0
votes

I need to process about 4,000 cassandra queries. I convert each query ResultSet into a generator to keep the memory footprint low. Within each row of the generator, I'm only concerned with a few fields of about 50 present.

I know that I can't filter directly on value fields in CQL but does the DataStax Python Cassandra driver have something built in that does this? or would it make more sense to just do this when I build the generator i.e

def make_gen(response):
    for row in response:
        yield row.value.field1, row.value.filed2

I am issuing direct queries at the moment but will move to model based approach later with concurrent queries and prepared statements. The code that is issuing the request is very basic

sess = connect_cas(env)
for user in users:
    q = 'select * from table ' + \
        'where key1 = {} and '.format(key_1) + \
        'key2 = {} and '.format(key_2) + \
        'sample_time > {} '.format(t1) + \
        'sample_time < {} '.format(t2)
   resp_gen = make_gen(sess.execute(q)) # just a yield json.loads(Row.value)
   for resp in resp_gen:
       if field in resp:
           // process data from this field

I only care about rows where this "field" is present.

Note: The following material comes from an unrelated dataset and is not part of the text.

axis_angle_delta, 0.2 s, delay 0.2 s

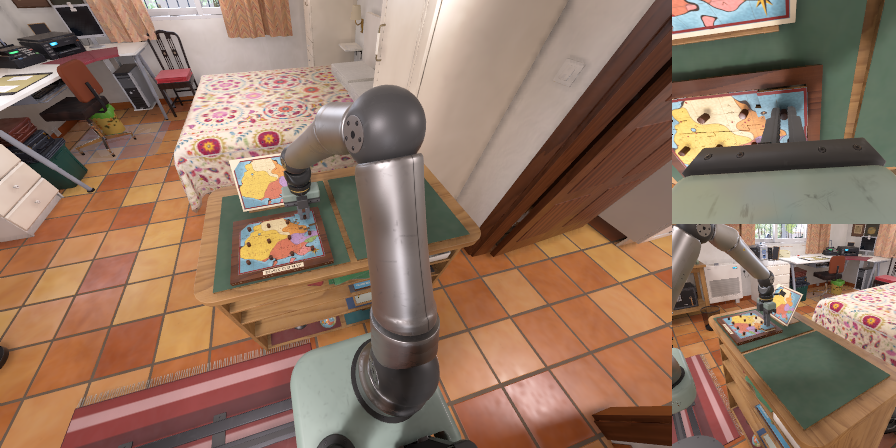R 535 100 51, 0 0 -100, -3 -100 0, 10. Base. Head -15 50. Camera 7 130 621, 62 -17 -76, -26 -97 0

I've since updated my generator to only yield data when this condition is true, however, if there is something built into the DataStax driver that does this more efficiently, at 4,000 queries the savings will add up.

1
Please show the code that is doing request - are you using Model-based approach? Or direct query? - Alex Ott

1 Answers

0
votes

Are you showing that you only process rows where field1 or field2 are set to a particular value?

It's not exactly built for this purpose, but you could use a custom row_factory to achieve this filtering at a lower level and avoid conversions between named tuple, tuple, and additional generator.